Tribute to the Powers but Peace from God
The
early church knew of this propagandising of war first hand. St Paul
wrote to the Thessalonian Church, 'They say “peace and security”
but sudden destruction will come upon them' (1 Thess. 5: 3). “Peace
and Security” was the Roman Peace promised through brutal Roman
conquest of land and expropriation of resources. But the peace of
Jesus was not the peace of pacification; it was the peace of
self-sacrificial compassion and reconciliation.
Tertullian
, the theologian who most carefully articulated the doctrine of the
Trinity of God, called idolatry.
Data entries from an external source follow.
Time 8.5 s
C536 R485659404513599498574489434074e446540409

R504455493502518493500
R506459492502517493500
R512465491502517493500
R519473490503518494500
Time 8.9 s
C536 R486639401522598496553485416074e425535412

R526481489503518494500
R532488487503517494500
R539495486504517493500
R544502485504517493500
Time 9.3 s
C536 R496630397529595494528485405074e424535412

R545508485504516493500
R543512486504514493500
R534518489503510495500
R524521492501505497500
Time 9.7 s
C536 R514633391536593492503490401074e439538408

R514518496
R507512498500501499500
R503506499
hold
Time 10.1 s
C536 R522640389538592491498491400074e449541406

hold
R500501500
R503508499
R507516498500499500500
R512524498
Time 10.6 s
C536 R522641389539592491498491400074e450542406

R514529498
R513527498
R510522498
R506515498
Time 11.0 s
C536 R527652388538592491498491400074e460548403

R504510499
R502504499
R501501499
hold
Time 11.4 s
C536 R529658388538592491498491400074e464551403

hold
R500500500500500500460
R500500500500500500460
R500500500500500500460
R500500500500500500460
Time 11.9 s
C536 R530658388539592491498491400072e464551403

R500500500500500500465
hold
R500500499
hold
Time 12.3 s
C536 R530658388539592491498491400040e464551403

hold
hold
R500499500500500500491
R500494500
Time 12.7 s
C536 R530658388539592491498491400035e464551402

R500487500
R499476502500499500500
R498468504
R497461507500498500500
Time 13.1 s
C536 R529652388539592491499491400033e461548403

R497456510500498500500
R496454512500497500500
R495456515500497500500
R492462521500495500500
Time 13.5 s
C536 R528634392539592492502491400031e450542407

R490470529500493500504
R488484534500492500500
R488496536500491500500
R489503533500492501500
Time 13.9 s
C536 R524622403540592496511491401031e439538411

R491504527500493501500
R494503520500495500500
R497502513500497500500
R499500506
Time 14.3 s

This remains obvious in its
inversion in the Churches these days. The Archbishop of York, writingin 'The Sun' newspaper recently, called on the people of Britain to
“pay tribute” to armed forces – borrowing directly from Roman
Imperial language: a tribute is a tax exacted by a conquered and
humiliated people to show submission to the powers-that-be.
Recently the Syrian government has been killing Syrian people in unprecedented numbers. Russia and China vetoed any UN resolution that threatened 'humanitiarian intervention'. There reasons may be as immoral as US/UK reasons for firing up the drones of war but their case was solid - intervention is never moral, it is always political.